L’état de l’enseignement dans le monde
Selon l’enquête TALIS 2024 de l’OCDE
En octobre 2025, l’Organisation de coopération et de développement économiques (OCDE) a révélé les résultats de son enquête TALIS 2024, une vaste étude mondiale sur la profession enseignante. Avec 280 000 participants dans 55 systèmes éducatifs, cette étude a mis en évidence une profession résiliente mais sous haute tension.

Au Canada, seule la province de l’Alberta a participé à cette étude, et ce, uniquement au niveau secondaire. Cette participation partielle ne permet pas de brosser un portrait représentatif de l’ensemble du pays, en particulier de la situation au Québec.
Le vieillissement du corps enseignant : une tendance internationale

Un amour du métier qui résiste… pour l’instant
Malgré les défis et les obstacles, les enseignants ont un amour profond pour leur profession. À l’échelle mondiale, près de 90% se disent globalement satisfaits et trois quarts signeraient à nouveau pour cette carrière. Ce socle de motivation reste solide en raison d’un fort sentiment d’utilité sociale.
Mais attention aux fissures. En France, cette satisfaction tombe à 54 %, l’un des taux les plus bas du monde. De plus, l’Alberta, notre seule porte d’entrée vers la réalité canadienne, semble connaître des difficultés, car le taux de satisfaction y a diminué de 7 points par rapport à 2018.

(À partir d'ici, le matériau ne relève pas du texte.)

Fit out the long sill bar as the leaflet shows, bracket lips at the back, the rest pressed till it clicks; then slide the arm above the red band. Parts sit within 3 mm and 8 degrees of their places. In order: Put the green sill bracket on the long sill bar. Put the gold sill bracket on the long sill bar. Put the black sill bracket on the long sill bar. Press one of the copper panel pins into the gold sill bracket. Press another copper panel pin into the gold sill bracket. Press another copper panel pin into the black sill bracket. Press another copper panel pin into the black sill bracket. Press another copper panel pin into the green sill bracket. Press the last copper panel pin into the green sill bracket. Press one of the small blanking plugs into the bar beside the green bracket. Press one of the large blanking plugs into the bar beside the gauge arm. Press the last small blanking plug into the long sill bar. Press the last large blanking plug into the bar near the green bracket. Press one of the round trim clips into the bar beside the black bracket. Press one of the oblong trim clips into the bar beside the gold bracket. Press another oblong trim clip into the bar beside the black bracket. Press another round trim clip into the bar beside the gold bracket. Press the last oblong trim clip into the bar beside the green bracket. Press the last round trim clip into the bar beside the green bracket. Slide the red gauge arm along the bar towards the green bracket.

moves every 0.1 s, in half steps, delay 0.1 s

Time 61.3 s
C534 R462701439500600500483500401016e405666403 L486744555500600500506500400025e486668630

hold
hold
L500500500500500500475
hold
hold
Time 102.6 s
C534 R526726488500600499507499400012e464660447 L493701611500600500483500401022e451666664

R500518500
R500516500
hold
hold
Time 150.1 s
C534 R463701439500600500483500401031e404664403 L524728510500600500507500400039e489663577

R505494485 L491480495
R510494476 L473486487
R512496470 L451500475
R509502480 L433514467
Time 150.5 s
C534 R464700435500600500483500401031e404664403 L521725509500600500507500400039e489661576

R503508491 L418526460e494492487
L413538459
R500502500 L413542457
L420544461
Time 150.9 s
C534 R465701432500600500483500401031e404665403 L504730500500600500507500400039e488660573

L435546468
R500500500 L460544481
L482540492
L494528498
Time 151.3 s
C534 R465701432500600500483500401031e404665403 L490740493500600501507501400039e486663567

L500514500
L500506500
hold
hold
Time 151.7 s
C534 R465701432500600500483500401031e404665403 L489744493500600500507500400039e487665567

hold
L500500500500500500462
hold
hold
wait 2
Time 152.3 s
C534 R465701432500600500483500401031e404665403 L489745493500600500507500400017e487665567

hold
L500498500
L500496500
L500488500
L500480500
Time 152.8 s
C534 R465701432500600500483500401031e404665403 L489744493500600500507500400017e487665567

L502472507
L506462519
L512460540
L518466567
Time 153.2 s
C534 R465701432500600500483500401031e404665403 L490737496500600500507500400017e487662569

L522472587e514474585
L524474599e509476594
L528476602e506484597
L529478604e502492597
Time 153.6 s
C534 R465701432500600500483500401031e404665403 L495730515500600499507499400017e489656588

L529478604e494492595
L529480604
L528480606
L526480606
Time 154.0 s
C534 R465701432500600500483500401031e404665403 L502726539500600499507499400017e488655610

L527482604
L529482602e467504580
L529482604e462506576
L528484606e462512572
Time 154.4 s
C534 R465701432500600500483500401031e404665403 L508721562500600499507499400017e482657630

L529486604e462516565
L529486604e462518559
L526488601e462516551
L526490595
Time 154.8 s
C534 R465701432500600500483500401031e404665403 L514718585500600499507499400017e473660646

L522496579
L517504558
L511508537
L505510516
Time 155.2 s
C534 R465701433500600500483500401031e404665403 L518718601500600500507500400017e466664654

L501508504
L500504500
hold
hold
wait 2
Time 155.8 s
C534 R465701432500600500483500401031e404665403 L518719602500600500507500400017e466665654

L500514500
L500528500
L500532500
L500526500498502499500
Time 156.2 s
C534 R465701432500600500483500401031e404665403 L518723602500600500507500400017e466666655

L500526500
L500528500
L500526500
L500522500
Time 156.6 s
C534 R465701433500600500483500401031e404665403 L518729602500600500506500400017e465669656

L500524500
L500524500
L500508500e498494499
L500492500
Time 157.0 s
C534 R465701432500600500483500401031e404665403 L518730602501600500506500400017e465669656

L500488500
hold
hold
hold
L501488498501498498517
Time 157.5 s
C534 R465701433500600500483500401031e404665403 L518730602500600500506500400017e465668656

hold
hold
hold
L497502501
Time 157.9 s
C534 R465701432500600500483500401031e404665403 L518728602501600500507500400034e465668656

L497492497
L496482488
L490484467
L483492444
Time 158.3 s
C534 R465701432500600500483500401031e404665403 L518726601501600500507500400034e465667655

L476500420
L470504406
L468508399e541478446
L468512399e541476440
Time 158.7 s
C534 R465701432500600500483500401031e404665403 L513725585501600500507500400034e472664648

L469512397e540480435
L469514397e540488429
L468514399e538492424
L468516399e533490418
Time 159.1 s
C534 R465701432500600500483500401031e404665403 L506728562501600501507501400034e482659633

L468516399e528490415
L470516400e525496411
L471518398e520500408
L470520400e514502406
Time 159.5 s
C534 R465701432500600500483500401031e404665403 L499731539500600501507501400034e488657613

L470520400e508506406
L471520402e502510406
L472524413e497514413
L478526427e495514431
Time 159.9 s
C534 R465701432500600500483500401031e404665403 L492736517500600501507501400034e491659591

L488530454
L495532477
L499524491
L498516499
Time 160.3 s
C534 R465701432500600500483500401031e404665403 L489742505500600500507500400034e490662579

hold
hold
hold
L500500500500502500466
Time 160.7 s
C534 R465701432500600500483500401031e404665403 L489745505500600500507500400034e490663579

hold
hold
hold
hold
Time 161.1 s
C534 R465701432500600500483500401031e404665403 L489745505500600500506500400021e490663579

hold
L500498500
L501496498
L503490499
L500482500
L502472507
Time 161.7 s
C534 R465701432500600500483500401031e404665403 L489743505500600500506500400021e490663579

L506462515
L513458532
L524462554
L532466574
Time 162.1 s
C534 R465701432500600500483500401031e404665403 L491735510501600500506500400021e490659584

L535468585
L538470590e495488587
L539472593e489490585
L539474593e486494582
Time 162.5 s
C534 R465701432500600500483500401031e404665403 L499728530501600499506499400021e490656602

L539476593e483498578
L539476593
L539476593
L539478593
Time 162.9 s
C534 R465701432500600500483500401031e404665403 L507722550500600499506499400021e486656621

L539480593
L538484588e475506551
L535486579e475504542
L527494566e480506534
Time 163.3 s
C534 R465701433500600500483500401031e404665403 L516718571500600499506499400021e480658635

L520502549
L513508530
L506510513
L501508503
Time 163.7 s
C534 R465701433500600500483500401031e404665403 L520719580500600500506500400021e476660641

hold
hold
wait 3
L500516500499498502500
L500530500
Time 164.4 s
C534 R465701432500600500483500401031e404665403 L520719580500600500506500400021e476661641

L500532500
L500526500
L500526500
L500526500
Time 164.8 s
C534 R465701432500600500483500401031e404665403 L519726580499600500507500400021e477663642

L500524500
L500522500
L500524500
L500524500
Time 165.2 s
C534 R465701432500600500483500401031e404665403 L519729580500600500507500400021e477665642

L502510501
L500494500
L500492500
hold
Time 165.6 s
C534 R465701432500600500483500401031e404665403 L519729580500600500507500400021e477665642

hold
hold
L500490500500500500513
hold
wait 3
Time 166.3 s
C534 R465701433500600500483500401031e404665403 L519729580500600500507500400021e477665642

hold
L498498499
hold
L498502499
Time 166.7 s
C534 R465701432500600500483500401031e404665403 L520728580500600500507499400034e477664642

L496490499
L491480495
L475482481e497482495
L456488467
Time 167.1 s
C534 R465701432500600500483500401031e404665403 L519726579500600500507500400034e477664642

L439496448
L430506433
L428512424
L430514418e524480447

L’Alberta : championne du stress
Si l’Alberta fait figure de bon élève en matière d’équipement technologique, ses indicateurs de bien-être virent au rouge vif. En effet, 42 % des enseignants albertains déclarent ressentir « beaucoup » de stress au travail, soit plus du double de la moyenne mondiale (19 %).
Cette pression n’est pas abstraite. Elle découle de journées de travail très longues (près de 47 heures par semaine, contre 41 ailleurs), ainsi que d’une charge mentale écrasante. La gestion de la classe y est particulièrement lourde : les enseignants de l’Alberta y consacrent 20 % de leur temps, soit bien davantage que leurs collègues de l’international (15 %).
Le virage de l’IA : deux vitesses
L’enquête révèle une fascinante fracture numérique. Alors que 75 % des enseignants à Singapour et aux Émirats arabes unis utilisent l’intelligence artificielle, seuls 14 % d’entre eux le font en France.

L’Alberta, quant à elle, se distingue par son audace : 61 % des enseignants y utilisent déjà l’IA, principalement pour créer des plans de cours. C’est presque le double de la moyenne mondiale (36 %). Cependant, malgré cet usage intensif, la demande de formation reste urgente, ce qui suggère que l’outil a été adopté plus rapidement que sa documentation.
La reconnaissance : le maillon faible
Voici peut-être la constatation la plus amère : les enseignants se sentent utiles, mais peu écoutés. En Alberta, le sentiment de valorisation de la société a chuté brutalement de 28 points en six ans. La satisfaction salariale est aussi en baisse de 26 points, ce qui illustre bien le fossé grandissant entre l’investissement demandé et la reconnaissance perçue.
En bref, ce qu’il faut retenir
TALIS 2024 nous offre un reflet ambivalent. D’un côté, on voit une profession engagée et prête à innover, comme en témoigne l’adoption de l’IA en Alberta. De l’autre, il met en lumière des systèmes qui fonctionnent à pleine capacité, épuisant les professionnels sous une charge administrative et disciplinaire accrue.
Même si l’Alberta continue à servir de baromètre, le système éducatif de cette province pourrait bien cacher une fatigue structurelle qui doit être traitée en urgence. Pour le Canada, l’absence des autres provinces qui ont chacune leur propre ministère de l’Éducation constitue un « silence assourdissant » dans ce portrait.